FE: I felt delighted to be part of the orientation as it was the first of its kind in a long time. The orientation came at a good time and allowed us to look toward the practical aspects of our work. There was a lot of useful conversation about gender as well as GBV. I hope we can take the information and knowledge given to us during the session and use it in the field with the available resources in the State.
EO: Did you learn anything new during the sessions or the orientation?
FE: The discussion on GBV referrals and referral pathways was very useful to me as an individual and to CPN as an organization. During the orientation, I came to understand the need to make more referrals to other support services for GBV survivors. Before I attended the orientation, I used to hear about referrals, but I did not have a good understanding of what it means to make a referral, what a referral pathway is, and which groups should be part of a referral pathway. When a case was referred to me, I usually just sent survivors to the hospital. Now I understand I need to counsel them, accompany them to the Police Station, and assist them to get medical reports that will be acceptable in court if they choose to file a case. I also learned it is important to refer survivors to psychosocial counselling to deal with the trauma of sexual abuse or GBV.
After the orientation, I started making more referrals than I used to make before the session. I also understand the need to take seriously the referrals made to me. As a key stakeholder, I play an important role as a link in the referral pathway; I need to respond promptly to any issues to which my attention is called. For example, I recently received a referral for a GBV case from the Ministry of Women Affairs and Social Development in another state. Because of the orientation, I understood that making and receiving referrals is not confined by State boundaries, but it can also be done from State to State with the right coordination. In this case, I was able to work across State lines to bring the survivor back to Ebonyi and provide support. I can confidently say that, compared to times in the past, I have now become more proactive in responding to GBV cases reported to me. I am more prompt in taking action, and I am willing to work with IHP and other stakeholders to ensure survivors are linked to the various support services available.
EO: What new ideas did you learn that we can use in moving GESI and GBV related work forward?
FE: The session also helped me remember that the National Obstetric Fistula Centre in Abakaliki, Ebonyi had once allocated a space to be used as a GBV Response Centre in the State. CPN will be happy to collaborate with IHP Ebonyi and the State government to make good use of the space and enhance GBV response in the State.
EO: What else do you think IHP can do going forward?

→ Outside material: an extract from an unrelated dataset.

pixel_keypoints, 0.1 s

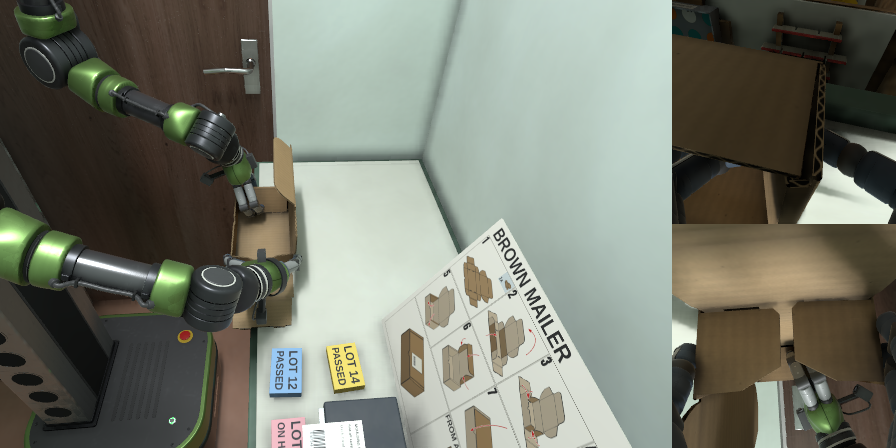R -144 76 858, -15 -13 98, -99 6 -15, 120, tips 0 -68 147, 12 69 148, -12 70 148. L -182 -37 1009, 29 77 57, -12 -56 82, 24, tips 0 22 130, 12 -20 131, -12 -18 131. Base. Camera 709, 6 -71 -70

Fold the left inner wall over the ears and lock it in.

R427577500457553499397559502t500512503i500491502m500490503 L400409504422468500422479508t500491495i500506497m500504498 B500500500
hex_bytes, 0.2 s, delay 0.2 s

FE: I would like IHP to help strengthen the coordination of GBV referrals in Ebonyi. Some stakeholders and organizations do not know who to refer survivors to, some do not know where to go when a sexual abuse incidence occurs, and some do not know how to respond to GBV incidences when they are reported to them. We will appreciate training and technical support so the different stakeholders can better respond to GBV incidences and facilitate a coordinated response within the State. We hope this will assist in reducing the number of GBV incidences, providing a coordinated response to survivors, and getting more sexual abuse convictions in the State.
 Currently, there is a lack of available information on the number of GBV incidences that are formally taken up in court, nor is there information about how many of those cases are pursued until judgement and what the outcomes of the judgements are. IHP in Ebonyi will collaborate with State-level stakeholders to improve reporting and sharing of this type of data to inform decision-making for GBV response.